The National Security Council announced directly after the hack that, pursuant to a 2016 presidential policy directive, a Cyber Unified Coordination Group (UCG) was established in response to the breach “to ensure continued unity of effort across the United States Government in response to a significant cyber incident.” Neuberger said NSC coordination of the interagency response includes working with Capitol Hill and private-sector partners.
“This is challenging,” she added. “This is a sophisticated actor who did their best to hide their tracks. We believe it took them months to plan and execute this compromise. It’ll take us some time to uncover this, layer by layer.”
Neuberger stressed that the administration is “absolutely committed to reducing the risk this happens again” and an upcoming executive action will close some of the gaps identified during the NSC review of the hack.
“If you can’t see a network, you can’t defend a network,” she said. “And federal networks’ cybersecurity needs investment and more of an integrated approach to detect and block such threats.”
As far as how the U.S. government might punish the hackers, “discussions are underway.”
“I know some of you will want to know what kind of options are being contemplated,” Neuberger said. “What I will share with you is how I frame this in my own mind: This isn’t the only case of malicious cyber activity of likely Russian origin, either for us or for our allies and partners.
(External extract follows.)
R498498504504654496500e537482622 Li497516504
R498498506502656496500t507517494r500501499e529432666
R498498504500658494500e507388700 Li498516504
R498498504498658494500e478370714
So as we contemplate future response options, we’re considering holistically what those activities were.”
Asked how much the hack will end up costing the U.S. government, Neuberger said the incident “really highlighted the investments we need to make in cybersecurity to have the visibility to block these attacks in the future,” but there is also a national security cost in the “scale of the information that was potentially compromised and the impact of how that information could be used in the hands of a malicious actor.”
“…When there is a compromise of this scope and scale, both across government and across the U.S. technology sector to lead to follow-on intrusions, it is more than a single incident of espionage; it’s fundamentally of concern for the ability for this to become disruptive.”
Neuberger told reporters that “due to the sophistication of the techniques that were used, we believe we’re in the beginning stages of understanding the scope and scale, and we may find additional compromises, particularly given the technology companies that were compromised.”
“And, no, we have not ruled out potential additional activity, but we’re very focused on carefully taking this step-by-step to understand the broad implications,” she added.